Выбрать главу

В следующей книге автор без излишнего драматизма, несколько даже суховато подводя итоги, неожиданно задает (себе? небесам?) по-детски беспомощный вопрос: “Что мне делать с зимующей музою, с растерявшейся музой моей?” Ради ответа на этот вопрос и написана книга “Названия нет”. Она построена на столкновении удивительной, почти потусторонней трезвости взгляда (“жизнь моя — оптический обман”) и “отчаянной, обреченной музыки”. Самое удивительное, что автору хватает вкуса и мужества, констатировав, что “есть музыка на грани / отчаянья”, — грань эту не переступить: “несговорчивой силою тяжести утешаюсь на старости лет”.

 

                                                   …говори же, не мешкай — осталось так

мало времени, что терять его — грех. В неуемной почве, в немолодых пластах

(состоящих из гравия, фекалий дождевых червей и истлевшей жизни, как ни крути)

я еще не лежу, но уже, озираясь, перед сном начинаю невольно твердить — прости

сломанной ветке черешневой, ненакормленному вовремя голубю, ангельской голытьбе,

неизвестно кому, обреченному воздуху, сумасшедшей сверхновой, светлая, и тебе.

 

“Обреченный воздух” здесь — не столько суверенный воздух стихотворца, воздух времени, в котором он жил, но и воздух культуры вообще. Вопросом о возможности, о небессмысленности поэтической речи Бахыт задается в стихах, в неявной форме апеллирующих к двум товарищам по “Московскому времени” (живому и ушедшему):

И то — пора и мне мужать, рассматривать серьезно

       пожитки собственные, в холщовый узелок

              увязанные в прихожей. Поздно, поздно

бузить, предчувствовать, раскаиваться. Видит Бог,

                     что всяк, кичащийся иллюзией о даре

                            небесном, о восторгах юных жен,

не прав — ему, подобно псу, скворцу и прочей твари,

                                   предел от века положён.
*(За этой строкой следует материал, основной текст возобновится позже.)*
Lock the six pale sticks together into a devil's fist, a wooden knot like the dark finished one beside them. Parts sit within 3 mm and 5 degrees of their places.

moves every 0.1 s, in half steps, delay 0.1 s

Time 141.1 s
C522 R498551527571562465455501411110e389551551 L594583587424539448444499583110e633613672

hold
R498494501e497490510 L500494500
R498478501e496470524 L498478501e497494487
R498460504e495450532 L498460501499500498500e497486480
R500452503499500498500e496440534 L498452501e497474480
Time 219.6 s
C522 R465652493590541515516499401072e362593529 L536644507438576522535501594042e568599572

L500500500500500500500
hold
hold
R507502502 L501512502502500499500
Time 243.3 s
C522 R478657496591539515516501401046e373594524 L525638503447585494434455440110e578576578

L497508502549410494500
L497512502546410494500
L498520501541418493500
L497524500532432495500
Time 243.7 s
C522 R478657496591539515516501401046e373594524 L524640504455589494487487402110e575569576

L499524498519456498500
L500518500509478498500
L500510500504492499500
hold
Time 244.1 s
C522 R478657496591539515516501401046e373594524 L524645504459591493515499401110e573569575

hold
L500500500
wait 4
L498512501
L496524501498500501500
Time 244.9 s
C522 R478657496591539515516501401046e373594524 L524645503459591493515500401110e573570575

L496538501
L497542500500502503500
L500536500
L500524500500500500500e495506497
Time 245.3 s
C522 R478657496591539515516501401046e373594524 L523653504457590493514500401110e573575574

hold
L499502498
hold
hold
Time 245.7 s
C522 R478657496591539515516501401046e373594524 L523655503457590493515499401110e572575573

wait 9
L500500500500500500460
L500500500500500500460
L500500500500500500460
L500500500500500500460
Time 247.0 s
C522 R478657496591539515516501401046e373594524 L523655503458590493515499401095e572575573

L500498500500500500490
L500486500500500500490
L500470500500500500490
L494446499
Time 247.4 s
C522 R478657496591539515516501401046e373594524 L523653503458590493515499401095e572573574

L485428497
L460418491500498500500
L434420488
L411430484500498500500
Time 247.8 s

Но наиболее актуальным для Кенжеева на сегодняшний день, похоже, является разговор с Бродским, в котором перемешалось все: и благодарность, и неизбежная ревность, и некая подспудная тяжба. Замечательно, что тяжба эта осуществляется исключительно посредством поэтики, никогда не выходя на декларативный уровень. Так, за совершенно “бродским” зачином:

Молоток судьи, покрытый истершимся каучуком, декабрьский свет

из окна запыленного, мантия, попахивающая нафталином

или спекшимся электричеством, твердое “да” и сухое “нет”... —

следует неожиданное: “Если полынь горька, то и смерть крепка…” — и далее головокружительный пассаж, в котором смешались и “народовольческие удальцы” “в величьи своем былинном”, и “досужие суфражистки”… Все это совершенно фантастическое стихотворение вообще оказывается написанным как бы от лица отца Франца Кафки.

Нечто подобное происходит и в вызывающе перекликающихся с “Письмами династии Минь” стихах о глиняной армии императора Цинь-Ши-Хуанди:

…Шесть с лишним тысяч, терракотовых, молодых, безо всякой вины

простодушно закопанных в могильную землю у подножья Великой Стены.

Но непосредственно за этим следует свое, суверенное и своевольное:

Так называлась свиная тушенка без имбиря, но с чесноком и лавровым листом,

что в период великой любви меж Цинь-Ши-Хуанди и белым царем

пересекала Амур в контейнерах, на пыхтящих паромах. Чем мы с тобой

за нее расплачивались — ураном ли? юностью? уссурийской морской травой?

Вероятней всего, ничем. Жестяные банки, ящики, покрывающий их тавот —

для тиранов — пустяк…

Разговор с Бродским находит свое разрешение в замыкающем книгу цикле венецианских стихов. Стихи эти продиктованы любовью и признательностью: “И я хотел бы жить в твоем раю — в полуподводном облачном краю”. Венеция здесь, оборачиваясь той самой “провинцией у моря” из хрестоматийного стихотворения, одновременно вызывает в памяти маленький порт “в глубине Адриатики дикой” — из переведенного Бродским же стихотворения Умберто Саба.